Search code examples
pythongzippython-2.xbzip2

How do the compression codecs work in Python?


I'm querying a database and archiving the results using Python, and I'm trying to compress the data as I write it to the log files. I'm having some problems with it, though.

My code looks like this:

log_file = codecs.open(archive_file, 'w', 'bz2')
for id, f1, f2, f3 in cursor:
    log_file.write('%s %s %s %s\n' % (id, f1 or 'NULL', f2 or 'NULL', f3))

However, my output file has a size of 1,409,780. Running bunzip2 on the file results in a file with a size of 943,634, and running bzip2 on that results in a size of 217,275. In other words, the uncompressed file is significantly smaller than the file compressed using Python's bzip codec. Is there a way to fix this, other than running bzip2 on the command line?

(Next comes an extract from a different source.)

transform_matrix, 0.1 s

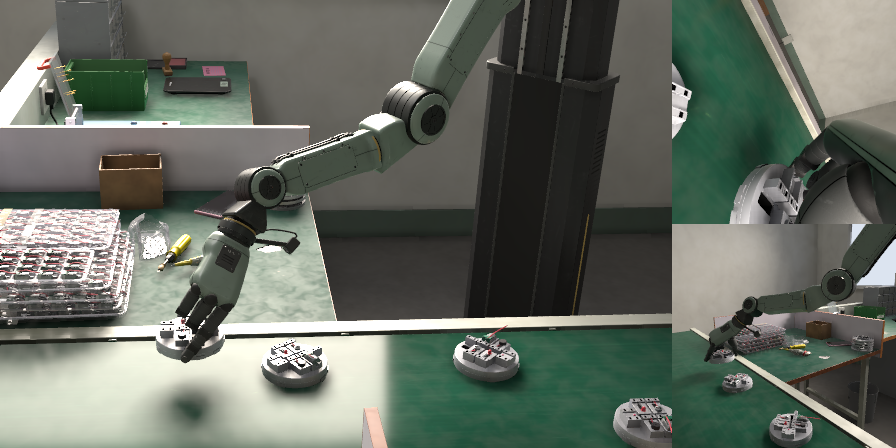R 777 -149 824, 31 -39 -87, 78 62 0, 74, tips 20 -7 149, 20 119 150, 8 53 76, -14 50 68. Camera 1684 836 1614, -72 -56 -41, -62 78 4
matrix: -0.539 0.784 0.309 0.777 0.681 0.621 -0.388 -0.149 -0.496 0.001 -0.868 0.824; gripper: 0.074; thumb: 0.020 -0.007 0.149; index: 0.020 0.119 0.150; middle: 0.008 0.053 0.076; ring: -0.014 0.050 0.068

I tried Python's gzip codec (changing the line to codecs.open(archive_file, 'a+', 'zip')) to see if it fixed the problem. I still get large files, but I also get a gzip: archive_file: not in gzip format error when I try to uncompress the file. What's going on there?

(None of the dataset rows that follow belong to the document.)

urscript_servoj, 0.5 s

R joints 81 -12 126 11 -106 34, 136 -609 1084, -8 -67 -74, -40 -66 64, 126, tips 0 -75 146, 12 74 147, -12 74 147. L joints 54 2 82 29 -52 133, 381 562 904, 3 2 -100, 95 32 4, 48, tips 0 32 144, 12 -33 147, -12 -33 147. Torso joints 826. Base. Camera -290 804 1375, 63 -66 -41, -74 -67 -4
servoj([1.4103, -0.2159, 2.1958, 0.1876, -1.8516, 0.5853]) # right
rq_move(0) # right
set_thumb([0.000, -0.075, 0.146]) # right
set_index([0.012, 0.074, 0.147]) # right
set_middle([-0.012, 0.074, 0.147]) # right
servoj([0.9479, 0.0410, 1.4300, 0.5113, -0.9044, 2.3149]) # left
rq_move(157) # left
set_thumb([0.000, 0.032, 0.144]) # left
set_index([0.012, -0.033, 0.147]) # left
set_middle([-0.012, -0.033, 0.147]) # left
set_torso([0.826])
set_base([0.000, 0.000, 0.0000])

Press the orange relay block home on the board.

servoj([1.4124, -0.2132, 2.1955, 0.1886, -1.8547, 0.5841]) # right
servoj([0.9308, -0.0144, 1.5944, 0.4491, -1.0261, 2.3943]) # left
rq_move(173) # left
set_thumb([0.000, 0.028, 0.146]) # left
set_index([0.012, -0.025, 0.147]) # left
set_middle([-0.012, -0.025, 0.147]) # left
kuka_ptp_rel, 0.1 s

EDIT: I originally had the file opened in append mode, not write mode. While this may or may not be a problem, the question still holds if the file's opened in 'w' mode.


Solution

  • As other posters have noted, the issue is that the codecs library doesn't use an incremental encoder to encode the data; instead it encodes every snippet of data fed to the write method as a compressed block. This is horribly inefficient, and just a terrible design decision for a library designed to work with streams.

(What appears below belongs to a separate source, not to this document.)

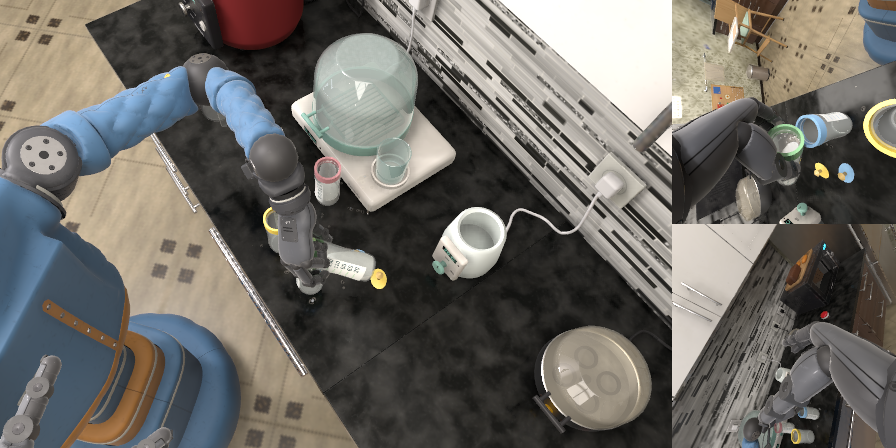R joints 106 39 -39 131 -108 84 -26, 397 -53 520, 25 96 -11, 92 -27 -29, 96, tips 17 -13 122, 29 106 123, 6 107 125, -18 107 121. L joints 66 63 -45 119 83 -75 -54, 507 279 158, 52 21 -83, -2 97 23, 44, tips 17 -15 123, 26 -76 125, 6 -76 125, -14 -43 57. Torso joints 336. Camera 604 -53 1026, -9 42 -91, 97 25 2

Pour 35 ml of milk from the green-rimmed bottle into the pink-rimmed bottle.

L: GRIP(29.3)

    The ironic thing is that there's a perfectly reasonable incremental bz2 encoder already built into Python. It's not difficult to create a "file-like" class which does the correct thing automatically.

    import bz2
    
    class BZ2StreamEncoder(object):
        def __init__(self, filename, mode):
            self.log_file = open(filename, mode)
            self.encoder = bz2.BZ2Compressor()
    
        def write(self, data):
            self.log_file.write(self.encoder.compress(data))
    
        def flush(self):
            self.log_file.write(self.encoder.flush())
            self.log_file.flush()
    
        def close(self):
            self.flush()
            self.log_file.close()
    
    log_file = BZ2StreamEncoder(archive_file, 'ab')
    

    A caveat: In this example, I've opened the file in append mode; appending multiple compressed streams to a single file works perfectly well with bunzip2, but Python itself can't handle it (although there is a patch for it). If you need to read the compressed files you create back into Python, stick to a single stream per file.